The Defiant Ones: Some Bars Remain Open During the Coronavirus “Shutdown”
So who’s open? My friend sent me that message on Monday night. He wanted to know where he could go get a drink in the Philadelphia area. I told him that all bars in the suburbs had closed (other than for takeout business) under order of the government on Sunday and that Philly bars had all been told to shut down on Monday by 5 p.m. In fact, some bars had already closed voluntarily at the end of last week and over the weekend.
But my friend wasn’t buying it. He pushed me for answers. He piqued my curiosity.

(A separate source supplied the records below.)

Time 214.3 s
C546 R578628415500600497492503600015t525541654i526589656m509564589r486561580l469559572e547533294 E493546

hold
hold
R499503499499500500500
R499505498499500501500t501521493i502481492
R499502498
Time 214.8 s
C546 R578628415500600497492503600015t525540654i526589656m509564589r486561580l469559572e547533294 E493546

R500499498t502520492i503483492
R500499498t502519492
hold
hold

So I reached out to a few other friends and acquaintances, as well as a couple of ne’er-do-wells and barflies. As a guy who sometimes writes about the underbelly of Philadelphia, I have more than a few numbers stored in my phone. It didn’t take long for me to get a lead.
Alas, that suggestion was a bust. I considered calling it a night. It was cold. And I had already made my way out to that first bar. This thing had coronavirus wild goose chase written all over it.

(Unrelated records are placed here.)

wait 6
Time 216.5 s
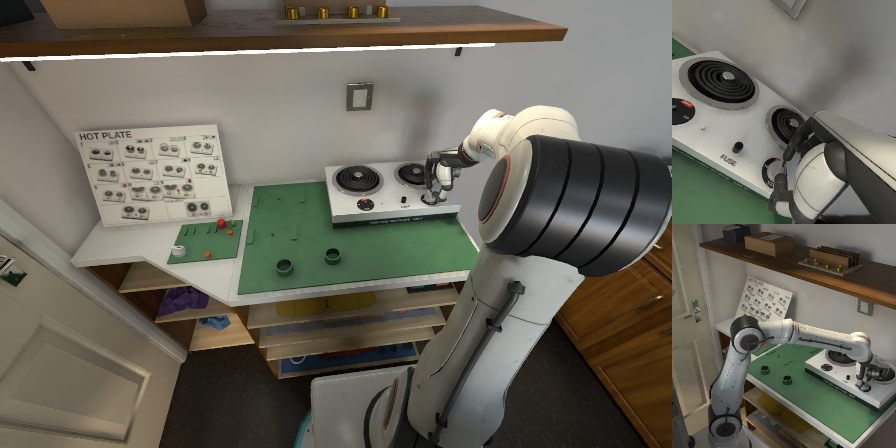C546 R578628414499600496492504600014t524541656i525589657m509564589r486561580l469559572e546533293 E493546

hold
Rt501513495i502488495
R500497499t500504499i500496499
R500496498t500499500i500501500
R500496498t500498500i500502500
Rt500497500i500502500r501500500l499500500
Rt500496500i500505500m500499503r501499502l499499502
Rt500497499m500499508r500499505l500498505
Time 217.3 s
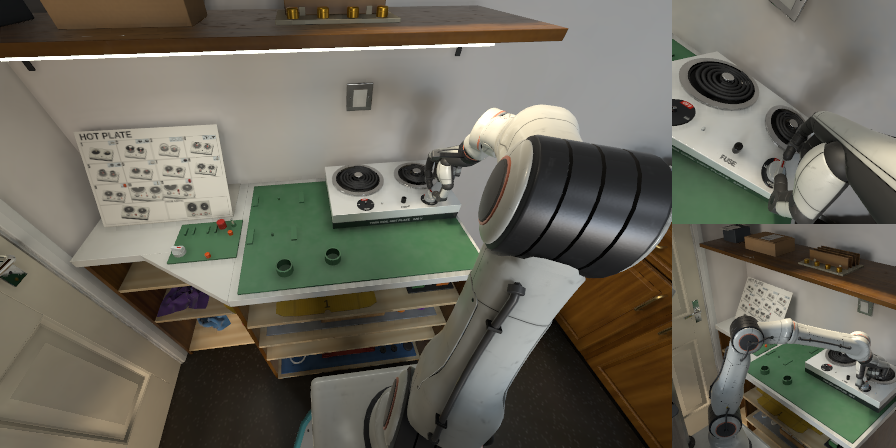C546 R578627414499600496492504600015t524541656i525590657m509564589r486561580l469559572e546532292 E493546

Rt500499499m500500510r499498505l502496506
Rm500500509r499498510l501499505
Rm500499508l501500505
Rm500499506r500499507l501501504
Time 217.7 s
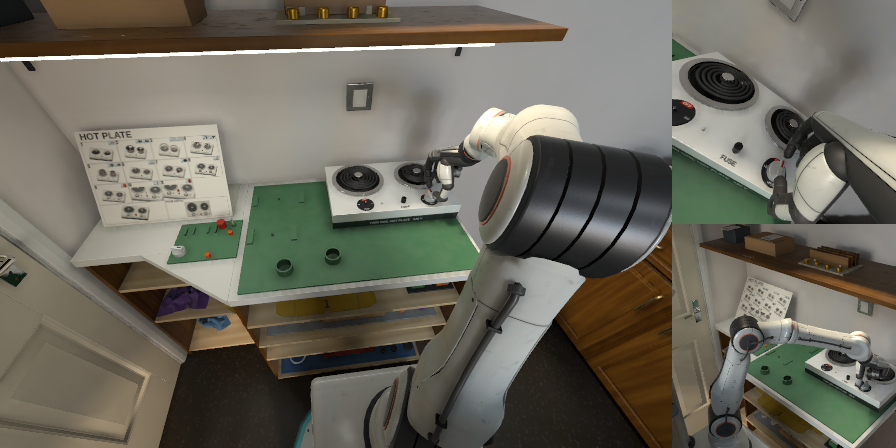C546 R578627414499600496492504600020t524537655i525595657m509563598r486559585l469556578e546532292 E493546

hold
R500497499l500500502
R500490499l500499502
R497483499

But then a message came in, directing me to a bar not very far away. And I figured, Eh, what the hell.
I pressed on to the second bar and was annoyed to find no immediate signs of life. No glowing neon signs advertising an open oasis of cold, wet beer in this dry, dry land. But then I looked a little closer and saw some light shining forth from within.

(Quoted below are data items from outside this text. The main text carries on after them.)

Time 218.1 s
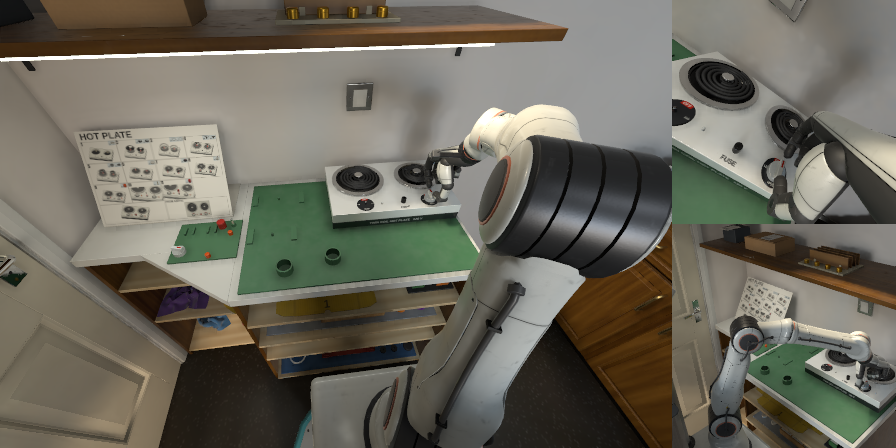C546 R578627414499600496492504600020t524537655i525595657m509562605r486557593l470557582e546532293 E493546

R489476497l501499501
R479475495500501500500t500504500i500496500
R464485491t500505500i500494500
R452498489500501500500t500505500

Maybe they’re just in there cleaning up, I thought.
I reached for the door, dutifully grasping the handle with the sleeve of my sweatshirt. I pulled. And guess what? It opened.
As I walked up to the bar, I asked the bartender, “So, uh, what time are you guys closing tonight?”
He shrugged his shoulders.
“‘Til it’s closing time, I guess,” he told me. “We’re open. Everybody else can close, but we’re open. That much I know.”
Someone mentioned that the bar owner had said earlier in the day that he’d be keeping the bar open until they put “chains on the gates.”
There were maybe a dozen people in the bar. Some were quite drunk. One patron falling into that category insisted on calling me “Pedro” over and over again. I’m not really sure what that was all about.
I asked the bartender about the decision to stay open — I agreed not to name the bar — given the alarm over the coronavirus and the government’s pretty clear instructions.
“That’s why we’re using plastic beer glasses,” he told me, explaining that the cups won’t be reused. “For hygiene.”
I called his attention to the obvious glass-glass sitting on the bar next to the plastic beer cup.
“Well, we don’t have plastic rocks glasses,” he replied.
I moved on to some of the customers.
One guy I met turned out to be a longtime bartender at a bar down the road a bit. That bar decided to close.
“We discussed staying open,” he said. “But in the end, there’s a moral question. If millions of people die, do you want to go down in history as the bar that it all gets traced back to?”
He named some other bars in the area that were staying open. (I later confirmed that they were serving customers by making a brief visit inside each, and I’ve confirmed that some of these bars — as well as others — are already open on Tuesday, aka St. Patrick’s Day.) Then he shook his head.
“I just don’t think it’s worth it,” he told me.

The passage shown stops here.